Is there a word for the idea that there is a word for everything? If there is, it would surely be in Roget’s Thesaurus. That begs the question as to why there is only one word for thesaurus? There is a word for every single part of the human body, including the philtrum, which is the little, fluted indentation above one’s upper lip which comes from the Greek, meaning love charm. In Jewish mythology, each baby in the womb is taught by an Angel all the wisdom of the world, who then lightly taps the infant’s upper lip, to silence it from telling all the secrets in the universe to the rest of mankind. Agastopia is an admiration for a certain part of the body, and I am sure the philtrum graces many lists. Limerance is another word for infatuation, while anagapesis is the act of falling out of love, and finishing a relationship. There is a word for the fear of finishing anything, finfugal, and there is another word for the fear of failure, which is kakorrhaphiophobia. Accismus is a rhetorical term for coyness: a form of irony in which a person feigns a lack of interest in something that he or she actually desires. Not easy to slip that one into the conversation.

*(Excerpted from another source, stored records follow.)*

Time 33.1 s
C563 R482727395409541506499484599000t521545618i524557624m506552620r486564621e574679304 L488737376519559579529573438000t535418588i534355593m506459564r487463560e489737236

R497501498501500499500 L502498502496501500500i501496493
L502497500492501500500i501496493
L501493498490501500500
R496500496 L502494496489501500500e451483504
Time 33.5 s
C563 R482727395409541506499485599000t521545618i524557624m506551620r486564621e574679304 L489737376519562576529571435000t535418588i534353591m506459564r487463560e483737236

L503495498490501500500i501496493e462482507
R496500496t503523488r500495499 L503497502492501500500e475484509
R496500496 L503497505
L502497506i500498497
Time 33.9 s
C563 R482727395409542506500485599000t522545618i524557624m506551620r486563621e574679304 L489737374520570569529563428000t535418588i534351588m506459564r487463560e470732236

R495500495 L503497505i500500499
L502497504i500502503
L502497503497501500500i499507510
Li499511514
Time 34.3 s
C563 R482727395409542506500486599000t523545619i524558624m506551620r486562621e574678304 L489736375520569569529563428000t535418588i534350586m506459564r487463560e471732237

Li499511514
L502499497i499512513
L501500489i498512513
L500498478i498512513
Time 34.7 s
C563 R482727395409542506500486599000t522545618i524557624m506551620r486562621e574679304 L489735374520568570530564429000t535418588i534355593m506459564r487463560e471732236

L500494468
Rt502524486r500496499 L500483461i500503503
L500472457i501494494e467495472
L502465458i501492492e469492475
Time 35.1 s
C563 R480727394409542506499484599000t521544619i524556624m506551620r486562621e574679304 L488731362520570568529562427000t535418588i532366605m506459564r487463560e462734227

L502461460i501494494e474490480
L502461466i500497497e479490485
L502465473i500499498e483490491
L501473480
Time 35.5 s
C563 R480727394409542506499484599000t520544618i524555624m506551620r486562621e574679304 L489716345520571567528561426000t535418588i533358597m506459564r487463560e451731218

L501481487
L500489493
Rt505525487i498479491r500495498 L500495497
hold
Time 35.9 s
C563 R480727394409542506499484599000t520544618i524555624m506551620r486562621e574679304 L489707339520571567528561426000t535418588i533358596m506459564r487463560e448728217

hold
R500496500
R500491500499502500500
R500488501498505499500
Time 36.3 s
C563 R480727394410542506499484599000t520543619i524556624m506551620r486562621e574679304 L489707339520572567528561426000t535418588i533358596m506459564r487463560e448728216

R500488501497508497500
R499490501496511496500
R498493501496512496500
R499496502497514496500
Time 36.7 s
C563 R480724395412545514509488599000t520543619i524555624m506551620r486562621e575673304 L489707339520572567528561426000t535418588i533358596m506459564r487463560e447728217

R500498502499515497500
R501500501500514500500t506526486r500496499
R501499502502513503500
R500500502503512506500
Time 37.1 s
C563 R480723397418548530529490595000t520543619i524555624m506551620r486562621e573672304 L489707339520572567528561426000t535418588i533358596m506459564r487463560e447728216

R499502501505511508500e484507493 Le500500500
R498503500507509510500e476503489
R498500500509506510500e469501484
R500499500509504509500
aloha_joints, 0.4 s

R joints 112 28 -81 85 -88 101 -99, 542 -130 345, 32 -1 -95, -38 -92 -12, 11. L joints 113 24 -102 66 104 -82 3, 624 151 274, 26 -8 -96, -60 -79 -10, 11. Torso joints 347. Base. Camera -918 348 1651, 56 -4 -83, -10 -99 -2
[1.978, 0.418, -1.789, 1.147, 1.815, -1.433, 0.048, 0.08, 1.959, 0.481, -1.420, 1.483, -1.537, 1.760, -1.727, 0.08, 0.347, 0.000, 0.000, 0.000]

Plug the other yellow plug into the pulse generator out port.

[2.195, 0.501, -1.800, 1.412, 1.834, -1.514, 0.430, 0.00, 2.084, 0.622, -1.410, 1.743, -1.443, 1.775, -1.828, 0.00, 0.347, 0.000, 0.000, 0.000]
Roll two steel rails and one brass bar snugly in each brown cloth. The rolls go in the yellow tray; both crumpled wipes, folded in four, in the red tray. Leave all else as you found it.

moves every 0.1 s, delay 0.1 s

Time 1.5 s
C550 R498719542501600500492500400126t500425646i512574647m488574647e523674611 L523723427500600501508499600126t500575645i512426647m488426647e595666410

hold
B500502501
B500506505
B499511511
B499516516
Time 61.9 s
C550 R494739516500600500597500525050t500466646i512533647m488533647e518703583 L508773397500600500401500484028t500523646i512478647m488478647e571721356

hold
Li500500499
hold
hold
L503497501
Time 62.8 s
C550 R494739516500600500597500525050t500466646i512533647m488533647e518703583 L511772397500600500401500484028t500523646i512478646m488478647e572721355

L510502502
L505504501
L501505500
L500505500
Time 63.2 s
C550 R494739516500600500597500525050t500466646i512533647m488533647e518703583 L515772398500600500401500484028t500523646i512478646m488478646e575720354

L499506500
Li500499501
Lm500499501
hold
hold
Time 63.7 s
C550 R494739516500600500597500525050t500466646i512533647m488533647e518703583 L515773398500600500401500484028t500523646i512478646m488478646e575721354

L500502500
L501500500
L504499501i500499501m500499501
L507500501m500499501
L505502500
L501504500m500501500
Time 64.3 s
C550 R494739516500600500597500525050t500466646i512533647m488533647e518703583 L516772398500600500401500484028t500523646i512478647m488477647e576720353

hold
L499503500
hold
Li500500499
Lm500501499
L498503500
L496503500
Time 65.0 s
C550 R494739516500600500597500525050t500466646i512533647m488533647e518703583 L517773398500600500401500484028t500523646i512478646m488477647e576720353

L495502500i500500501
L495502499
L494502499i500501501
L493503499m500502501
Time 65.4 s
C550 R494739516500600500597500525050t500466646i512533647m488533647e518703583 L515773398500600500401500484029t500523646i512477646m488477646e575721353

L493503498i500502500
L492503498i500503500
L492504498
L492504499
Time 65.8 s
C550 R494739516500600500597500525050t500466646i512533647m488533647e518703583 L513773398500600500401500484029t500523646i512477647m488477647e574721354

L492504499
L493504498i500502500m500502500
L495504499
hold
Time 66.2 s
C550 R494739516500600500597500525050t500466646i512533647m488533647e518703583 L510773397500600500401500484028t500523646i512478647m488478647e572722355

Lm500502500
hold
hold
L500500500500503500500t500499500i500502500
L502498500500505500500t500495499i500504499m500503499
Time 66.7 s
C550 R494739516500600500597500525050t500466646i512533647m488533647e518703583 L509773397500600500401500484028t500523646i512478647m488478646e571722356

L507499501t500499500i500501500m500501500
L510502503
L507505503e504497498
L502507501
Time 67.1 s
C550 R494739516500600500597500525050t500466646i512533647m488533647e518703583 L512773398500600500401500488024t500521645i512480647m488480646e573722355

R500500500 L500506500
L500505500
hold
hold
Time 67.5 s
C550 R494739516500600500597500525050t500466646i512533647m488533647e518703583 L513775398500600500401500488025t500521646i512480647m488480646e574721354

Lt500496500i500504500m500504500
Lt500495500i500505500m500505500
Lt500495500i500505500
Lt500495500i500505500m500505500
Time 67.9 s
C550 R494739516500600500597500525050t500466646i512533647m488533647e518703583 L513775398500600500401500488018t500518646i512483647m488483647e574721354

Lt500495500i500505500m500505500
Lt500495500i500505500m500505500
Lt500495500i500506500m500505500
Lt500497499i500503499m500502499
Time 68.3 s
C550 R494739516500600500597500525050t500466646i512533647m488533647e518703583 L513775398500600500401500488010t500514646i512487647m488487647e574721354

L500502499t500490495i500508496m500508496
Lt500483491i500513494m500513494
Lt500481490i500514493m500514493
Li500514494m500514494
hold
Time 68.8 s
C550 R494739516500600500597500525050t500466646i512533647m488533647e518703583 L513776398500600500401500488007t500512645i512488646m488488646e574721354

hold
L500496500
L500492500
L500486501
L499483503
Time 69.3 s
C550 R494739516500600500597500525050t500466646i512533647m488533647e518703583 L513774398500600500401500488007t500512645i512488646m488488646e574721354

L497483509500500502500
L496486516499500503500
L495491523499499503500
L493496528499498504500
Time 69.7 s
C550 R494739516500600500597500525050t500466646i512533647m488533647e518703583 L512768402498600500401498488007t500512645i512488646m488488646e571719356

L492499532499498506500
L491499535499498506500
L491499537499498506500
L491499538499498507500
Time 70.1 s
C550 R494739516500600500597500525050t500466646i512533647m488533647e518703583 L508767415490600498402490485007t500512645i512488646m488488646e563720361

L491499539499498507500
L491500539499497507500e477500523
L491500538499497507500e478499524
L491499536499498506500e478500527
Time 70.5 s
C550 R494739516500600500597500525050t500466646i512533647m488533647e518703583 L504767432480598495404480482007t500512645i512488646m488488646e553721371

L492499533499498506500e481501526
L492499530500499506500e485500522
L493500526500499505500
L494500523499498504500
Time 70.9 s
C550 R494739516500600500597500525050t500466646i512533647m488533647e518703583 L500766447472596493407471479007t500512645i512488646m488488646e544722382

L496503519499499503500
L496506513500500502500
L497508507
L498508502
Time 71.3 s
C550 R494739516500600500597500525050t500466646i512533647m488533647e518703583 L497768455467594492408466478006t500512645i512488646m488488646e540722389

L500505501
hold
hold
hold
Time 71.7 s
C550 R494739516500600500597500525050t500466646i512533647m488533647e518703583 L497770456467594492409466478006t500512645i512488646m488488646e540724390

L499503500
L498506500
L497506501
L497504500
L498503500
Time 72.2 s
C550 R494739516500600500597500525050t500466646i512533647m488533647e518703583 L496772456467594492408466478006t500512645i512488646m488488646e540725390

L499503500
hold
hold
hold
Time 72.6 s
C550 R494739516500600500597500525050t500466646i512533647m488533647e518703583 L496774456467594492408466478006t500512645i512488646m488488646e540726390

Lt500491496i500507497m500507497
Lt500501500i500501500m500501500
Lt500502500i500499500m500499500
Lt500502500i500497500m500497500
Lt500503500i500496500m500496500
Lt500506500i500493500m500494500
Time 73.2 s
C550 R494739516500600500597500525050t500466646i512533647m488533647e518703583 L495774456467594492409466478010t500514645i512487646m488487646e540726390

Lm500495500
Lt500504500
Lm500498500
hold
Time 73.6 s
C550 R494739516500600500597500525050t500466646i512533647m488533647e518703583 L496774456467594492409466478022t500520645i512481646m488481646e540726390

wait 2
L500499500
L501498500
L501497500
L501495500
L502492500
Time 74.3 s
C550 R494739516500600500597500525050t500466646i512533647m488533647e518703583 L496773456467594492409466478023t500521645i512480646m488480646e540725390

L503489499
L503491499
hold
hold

If you like words, particularly learning new ones, you might be a logophile, or ‘lover of words,’ but if your love of words becomes an obsession or a passion, it could lead to epeolatry, or the worship of words. Sesquipedalian is the unnecessary use of long words, and that is quite a long word. Supercalifragilisticexpialidociously is an even longer word and it is quindecasyllabic, meaning it has fifteen syllables. The overuse of words is bloviate, leading to a nasty case of logorrhoea, while pauciloquent means using very few words. Many feel that the increasingly common use of the embattled word literally to mean ‘in effect’ or ‘virtually’ is a case of verbicide, or the willful distortion or depreciation of the original meaning of a word. There are some words that only seem to appear in lexicons or dictionaries, and the late Alan Coren remarked once that the mythical bird, the roc, is an animal that only ever appears in crossword puzzles, or on the Scrabble board. If you placed MUZJIBS on a triple-word-score you would probably win the game, but if any of your competitors query the word, tell them that they were Russian peasants at the time of the Czar.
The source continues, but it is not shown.